## PGRE9677 #85

HappyQuark
Posts: 762
Joined: Thu Apr 16, 2009 2:08 am

### PGRE9677 #85

I've been racking my brain on this problem and I've got the possible solutions down to 2 but I can't seem to eliminate either one definitively. Here is the problem

Using the "limiting case" recommendation from the question, I figure that we can eliminate (D) and (E) because for either of these equations to be true, it must be the case that wavelength is not dependent on the mass of the string or the mass of the ring, which couldn't be true.

For (A), (B) and (C), when $M \rightarrow 0$, $\mu/M \rightarrow \infty$ and the sine component to (C) will just keep it oscillating between its amplitude, so we can eliminate that.

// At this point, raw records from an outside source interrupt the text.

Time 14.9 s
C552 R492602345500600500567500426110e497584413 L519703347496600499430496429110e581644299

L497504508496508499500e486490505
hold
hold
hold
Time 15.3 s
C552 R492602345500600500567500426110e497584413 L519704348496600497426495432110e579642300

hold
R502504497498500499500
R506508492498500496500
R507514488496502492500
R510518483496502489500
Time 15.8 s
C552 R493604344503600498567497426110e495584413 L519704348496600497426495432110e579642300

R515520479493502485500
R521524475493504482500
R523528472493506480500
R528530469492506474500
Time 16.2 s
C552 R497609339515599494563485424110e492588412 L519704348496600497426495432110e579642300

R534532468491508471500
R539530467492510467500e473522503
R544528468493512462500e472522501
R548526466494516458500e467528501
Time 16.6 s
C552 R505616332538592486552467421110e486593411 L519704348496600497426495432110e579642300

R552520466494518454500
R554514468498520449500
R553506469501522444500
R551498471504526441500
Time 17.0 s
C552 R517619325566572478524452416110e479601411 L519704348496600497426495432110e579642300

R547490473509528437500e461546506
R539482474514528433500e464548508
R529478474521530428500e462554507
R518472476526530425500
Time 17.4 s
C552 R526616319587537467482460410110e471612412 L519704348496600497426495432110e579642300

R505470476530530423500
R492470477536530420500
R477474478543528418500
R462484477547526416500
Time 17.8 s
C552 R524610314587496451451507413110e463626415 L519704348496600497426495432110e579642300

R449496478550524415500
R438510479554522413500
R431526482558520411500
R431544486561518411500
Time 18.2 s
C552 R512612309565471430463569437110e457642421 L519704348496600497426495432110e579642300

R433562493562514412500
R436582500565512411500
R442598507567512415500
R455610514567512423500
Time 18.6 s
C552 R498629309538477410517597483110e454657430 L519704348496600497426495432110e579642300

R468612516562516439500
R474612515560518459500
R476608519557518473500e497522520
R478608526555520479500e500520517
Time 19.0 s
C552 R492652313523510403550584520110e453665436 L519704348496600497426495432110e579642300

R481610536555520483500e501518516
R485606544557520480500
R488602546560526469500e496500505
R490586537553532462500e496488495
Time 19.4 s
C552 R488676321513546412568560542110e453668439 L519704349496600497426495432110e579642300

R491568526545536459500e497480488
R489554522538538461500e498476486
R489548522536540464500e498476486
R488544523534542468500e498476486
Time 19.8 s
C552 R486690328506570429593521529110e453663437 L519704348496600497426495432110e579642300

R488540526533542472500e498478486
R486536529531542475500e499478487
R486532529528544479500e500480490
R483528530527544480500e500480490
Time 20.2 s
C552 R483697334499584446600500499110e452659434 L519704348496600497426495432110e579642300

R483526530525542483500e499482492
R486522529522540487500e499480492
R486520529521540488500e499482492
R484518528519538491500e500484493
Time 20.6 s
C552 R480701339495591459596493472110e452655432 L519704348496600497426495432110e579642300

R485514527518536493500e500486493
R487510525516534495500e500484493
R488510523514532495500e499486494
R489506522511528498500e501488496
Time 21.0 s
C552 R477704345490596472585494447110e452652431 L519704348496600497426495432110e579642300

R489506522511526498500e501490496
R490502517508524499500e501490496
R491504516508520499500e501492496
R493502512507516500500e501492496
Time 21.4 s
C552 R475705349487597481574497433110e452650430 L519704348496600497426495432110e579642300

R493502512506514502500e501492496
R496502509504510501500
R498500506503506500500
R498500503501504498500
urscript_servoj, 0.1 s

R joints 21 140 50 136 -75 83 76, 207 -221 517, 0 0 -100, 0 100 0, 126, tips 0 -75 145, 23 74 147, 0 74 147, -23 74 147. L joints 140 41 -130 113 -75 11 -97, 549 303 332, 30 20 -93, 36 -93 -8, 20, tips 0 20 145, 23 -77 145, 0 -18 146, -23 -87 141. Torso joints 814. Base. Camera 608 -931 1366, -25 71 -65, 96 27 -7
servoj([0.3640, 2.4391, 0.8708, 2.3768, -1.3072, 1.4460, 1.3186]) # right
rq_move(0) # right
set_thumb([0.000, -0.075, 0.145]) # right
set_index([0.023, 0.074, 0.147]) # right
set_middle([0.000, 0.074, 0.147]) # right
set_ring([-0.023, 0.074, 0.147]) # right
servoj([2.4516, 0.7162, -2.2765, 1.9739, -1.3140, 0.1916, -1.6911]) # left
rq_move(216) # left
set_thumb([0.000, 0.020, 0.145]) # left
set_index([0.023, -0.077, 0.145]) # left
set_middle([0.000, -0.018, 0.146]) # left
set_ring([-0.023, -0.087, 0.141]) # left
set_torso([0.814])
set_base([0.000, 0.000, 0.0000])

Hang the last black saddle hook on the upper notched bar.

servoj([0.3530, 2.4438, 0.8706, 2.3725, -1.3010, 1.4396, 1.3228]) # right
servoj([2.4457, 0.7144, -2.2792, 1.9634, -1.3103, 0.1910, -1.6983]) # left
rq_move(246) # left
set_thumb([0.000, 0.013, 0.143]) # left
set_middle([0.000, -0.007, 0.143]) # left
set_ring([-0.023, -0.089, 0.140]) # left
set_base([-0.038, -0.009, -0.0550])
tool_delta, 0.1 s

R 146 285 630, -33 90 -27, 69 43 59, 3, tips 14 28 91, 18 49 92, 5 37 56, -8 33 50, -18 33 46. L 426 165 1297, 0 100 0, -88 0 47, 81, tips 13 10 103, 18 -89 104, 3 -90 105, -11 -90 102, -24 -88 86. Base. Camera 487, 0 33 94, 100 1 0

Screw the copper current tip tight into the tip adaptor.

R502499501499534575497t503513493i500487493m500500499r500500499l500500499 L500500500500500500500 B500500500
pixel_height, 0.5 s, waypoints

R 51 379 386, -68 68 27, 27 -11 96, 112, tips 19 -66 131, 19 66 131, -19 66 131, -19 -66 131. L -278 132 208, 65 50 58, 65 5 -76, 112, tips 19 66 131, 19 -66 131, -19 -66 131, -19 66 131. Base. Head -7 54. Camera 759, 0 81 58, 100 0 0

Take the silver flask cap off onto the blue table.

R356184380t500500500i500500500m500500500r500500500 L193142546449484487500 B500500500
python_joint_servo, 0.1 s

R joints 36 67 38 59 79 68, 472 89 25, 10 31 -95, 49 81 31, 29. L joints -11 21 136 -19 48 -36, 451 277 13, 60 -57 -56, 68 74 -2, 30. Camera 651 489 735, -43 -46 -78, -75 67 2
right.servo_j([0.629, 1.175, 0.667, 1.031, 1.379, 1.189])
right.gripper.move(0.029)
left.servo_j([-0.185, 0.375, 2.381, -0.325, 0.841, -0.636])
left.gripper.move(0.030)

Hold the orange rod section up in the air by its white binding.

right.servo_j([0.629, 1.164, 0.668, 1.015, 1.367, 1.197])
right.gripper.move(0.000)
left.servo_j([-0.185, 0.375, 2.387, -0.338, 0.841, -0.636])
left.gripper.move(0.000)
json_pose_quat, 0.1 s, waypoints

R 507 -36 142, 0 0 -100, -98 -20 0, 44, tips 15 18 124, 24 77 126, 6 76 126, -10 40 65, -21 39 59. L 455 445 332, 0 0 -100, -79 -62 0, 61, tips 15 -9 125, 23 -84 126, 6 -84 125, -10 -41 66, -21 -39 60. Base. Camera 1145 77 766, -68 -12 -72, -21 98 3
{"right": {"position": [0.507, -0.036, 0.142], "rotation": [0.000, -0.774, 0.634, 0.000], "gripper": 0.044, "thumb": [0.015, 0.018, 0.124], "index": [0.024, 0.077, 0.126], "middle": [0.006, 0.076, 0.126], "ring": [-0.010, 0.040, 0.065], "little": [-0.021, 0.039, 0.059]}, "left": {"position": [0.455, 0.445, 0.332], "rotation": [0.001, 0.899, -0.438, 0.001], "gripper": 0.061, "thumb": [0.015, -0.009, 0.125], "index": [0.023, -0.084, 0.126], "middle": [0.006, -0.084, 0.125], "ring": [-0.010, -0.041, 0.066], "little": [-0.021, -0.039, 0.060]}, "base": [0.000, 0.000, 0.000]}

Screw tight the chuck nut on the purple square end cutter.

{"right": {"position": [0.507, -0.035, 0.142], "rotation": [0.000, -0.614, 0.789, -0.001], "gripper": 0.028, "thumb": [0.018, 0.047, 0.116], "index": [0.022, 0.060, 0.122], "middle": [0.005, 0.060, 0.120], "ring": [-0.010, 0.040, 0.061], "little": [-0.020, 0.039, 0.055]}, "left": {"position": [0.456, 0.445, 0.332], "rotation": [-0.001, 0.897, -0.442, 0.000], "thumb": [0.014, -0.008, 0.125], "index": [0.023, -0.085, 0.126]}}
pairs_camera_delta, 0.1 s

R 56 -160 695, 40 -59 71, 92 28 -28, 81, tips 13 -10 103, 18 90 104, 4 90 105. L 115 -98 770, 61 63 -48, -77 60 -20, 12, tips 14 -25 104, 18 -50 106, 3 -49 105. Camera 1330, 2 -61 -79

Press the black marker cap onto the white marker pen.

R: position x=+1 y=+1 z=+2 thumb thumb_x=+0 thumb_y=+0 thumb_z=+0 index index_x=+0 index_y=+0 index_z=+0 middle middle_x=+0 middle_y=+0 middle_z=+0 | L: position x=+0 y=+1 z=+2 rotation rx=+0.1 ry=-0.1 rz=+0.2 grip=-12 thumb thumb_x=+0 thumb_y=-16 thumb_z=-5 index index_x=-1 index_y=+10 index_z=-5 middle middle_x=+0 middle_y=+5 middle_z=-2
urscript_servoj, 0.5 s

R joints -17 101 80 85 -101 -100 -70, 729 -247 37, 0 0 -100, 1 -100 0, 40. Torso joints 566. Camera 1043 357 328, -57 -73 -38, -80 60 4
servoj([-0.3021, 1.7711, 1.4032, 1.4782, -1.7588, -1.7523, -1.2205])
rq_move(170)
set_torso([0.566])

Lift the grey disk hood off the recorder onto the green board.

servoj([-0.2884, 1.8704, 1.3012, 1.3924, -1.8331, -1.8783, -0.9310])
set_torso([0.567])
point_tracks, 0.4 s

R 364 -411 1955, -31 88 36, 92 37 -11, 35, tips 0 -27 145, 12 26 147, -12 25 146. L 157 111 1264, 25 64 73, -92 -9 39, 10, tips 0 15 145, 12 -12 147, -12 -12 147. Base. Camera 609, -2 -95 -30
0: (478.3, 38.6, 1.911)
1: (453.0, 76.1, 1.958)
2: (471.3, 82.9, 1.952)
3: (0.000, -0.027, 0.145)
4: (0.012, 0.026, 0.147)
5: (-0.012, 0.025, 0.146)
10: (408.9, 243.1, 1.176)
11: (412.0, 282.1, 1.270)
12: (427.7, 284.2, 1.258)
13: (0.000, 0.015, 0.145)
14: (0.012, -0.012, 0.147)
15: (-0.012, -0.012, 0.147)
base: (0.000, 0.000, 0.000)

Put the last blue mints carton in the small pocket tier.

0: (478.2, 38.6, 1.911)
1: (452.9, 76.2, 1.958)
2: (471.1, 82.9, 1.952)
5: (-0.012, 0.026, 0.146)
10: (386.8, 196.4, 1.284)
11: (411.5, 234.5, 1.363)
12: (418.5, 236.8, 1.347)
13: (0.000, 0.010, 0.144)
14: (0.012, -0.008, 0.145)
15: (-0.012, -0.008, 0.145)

However, I can't for the life of me eliminate (A) or (B). I considered the possibility that only certain wavelengths would be allowed when you have a fixed endpoint, which is technically true, and so I argued that with the fundamental (first harmonic) wave with just two nodes, you would have the $\lambda = L$, at which point the Cot solution would go to infinity and Tan would go to 0. In this case the Tan solution would be correct. However, if the wavelength = 1/2 L, then the opposite is true. It seems to me the only way that ONLY (B) can be the solution would be if letting the mass of the ring go to infinity would force $\lambda = L$. This doesn't make sense to me because I know you can create multiple modes for a standing wave even with 1 or both of the endpoints fixed. However, I'm wondering if maybe the problem is trying to suggest, by telling us that the string has a tension T, that the cord is pulled tight. Under this condition I might be willing to accept that the wavelength is restricted to only a wave with 2 nodes.

Any thoughts?

michael
Posts: 50
Joined: Fri Sep 05, 2008 7:21 am

### Re: PGRE9677 #85

This is how I would do it:

I agree that the fact that answers D and E dont depend on M and mu make them incorrect - leaving A, B, C.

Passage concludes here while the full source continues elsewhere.